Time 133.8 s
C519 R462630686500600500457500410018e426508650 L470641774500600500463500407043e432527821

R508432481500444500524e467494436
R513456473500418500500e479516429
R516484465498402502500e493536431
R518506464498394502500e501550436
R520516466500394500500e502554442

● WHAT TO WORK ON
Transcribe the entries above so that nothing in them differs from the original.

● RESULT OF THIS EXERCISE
Time 133.8 s
C519 R462630686500600500457500410018e426508650 L470641774500600500463500407043e432527821

R508432481500444500524e467494436
R513456473500418500500e479516429
R516484465498402502500e493536431
R518506464498394502500e501550436
R520516466500394500500e502554442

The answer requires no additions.